Some of these patients have a history of familial adenomatous polyposis coli. In some cases, the diagnosis of familial adenomatous polyposis coli was established after that of the CNS neoplasm, or the adenocarcinoma of the colon developed years after the primary brain tumor. Medulloblastoma usually presents at a younger age than colonic polyps. It is very rare for a patient with Turcot syndrome to develop more than 1 type of CNS neoplasm (McLaughlin et al 1998).

Polyposis of the colon may be asymptomatic in the earlier stages. A large polyp can cause obstruction of the colonic lumen requiring emergency surgery (Shibata et al 1999). Carcinomatous changes usually lead to rectal bleeding.

Skin manifestations of patients with Turcot syndrome may include cafe-au-lait (as also seen with neurofibromatosis type 1) and other pigmented spots, sebaceous cysts, and basal cell carcinomas (Itoh et al 1993). Multiple cutaneous lesions are present in more than 30% of patients with Turcot syndrome.
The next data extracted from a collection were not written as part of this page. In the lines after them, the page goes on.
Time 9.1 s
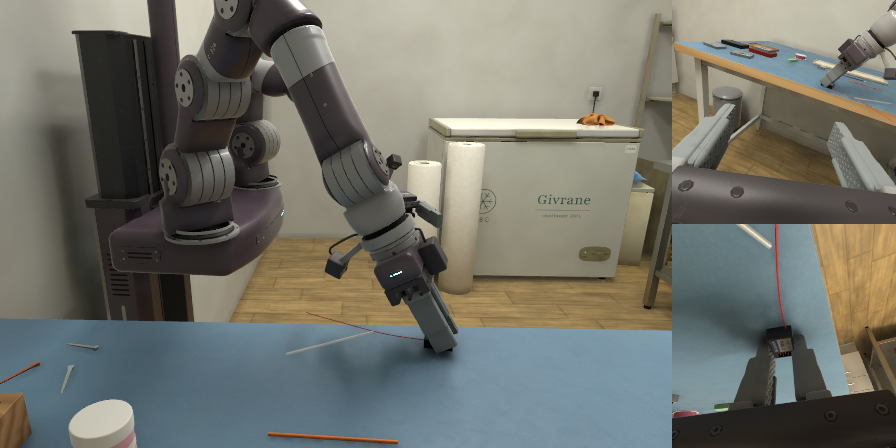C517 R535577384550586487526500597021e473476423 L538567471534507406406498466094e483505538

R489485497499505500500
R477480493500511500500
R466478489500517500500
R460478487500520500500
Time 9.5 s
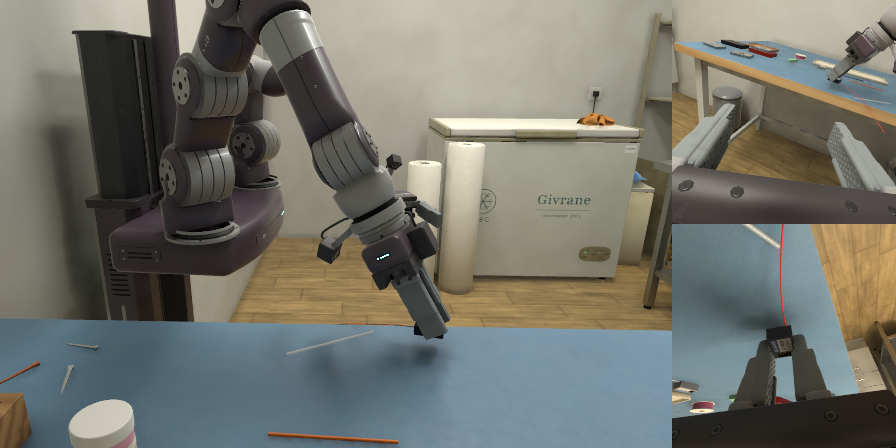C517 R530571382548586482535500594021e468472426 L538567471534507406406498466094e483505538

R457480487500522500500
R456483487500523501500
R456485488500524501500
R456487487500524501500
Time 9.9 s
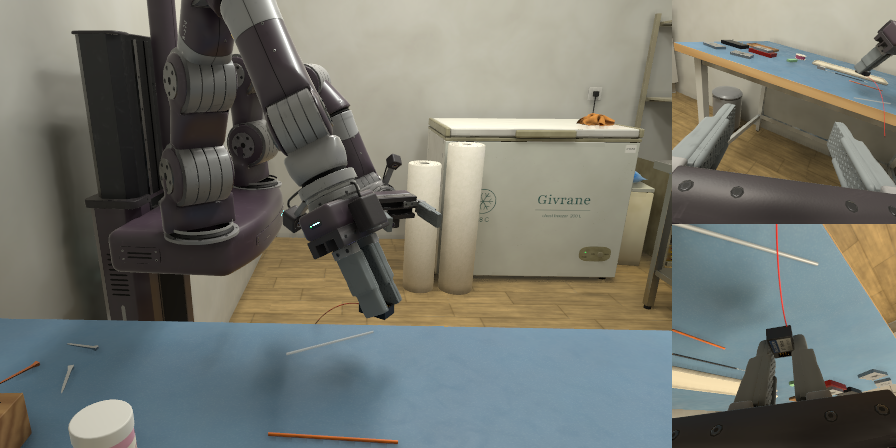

Ophthalmological findings in Turcot syndrome include diplopia due to cranial nerve palsies resulting from a brainstem glioma and oval pigmented ocular fundus lesions (Ninclaus et al 2017).

Prognosis and complications

The prognosis of Turcot syndrome is generally poor. More than two-thirds of the patients die within 5 years of the manifestation of the disease s first symptoms, but survival may be exceptionally long in some cases. Rarely, the diagnosis of Turcot syndrome is made at autopsy (Sarin and Bernath 2008).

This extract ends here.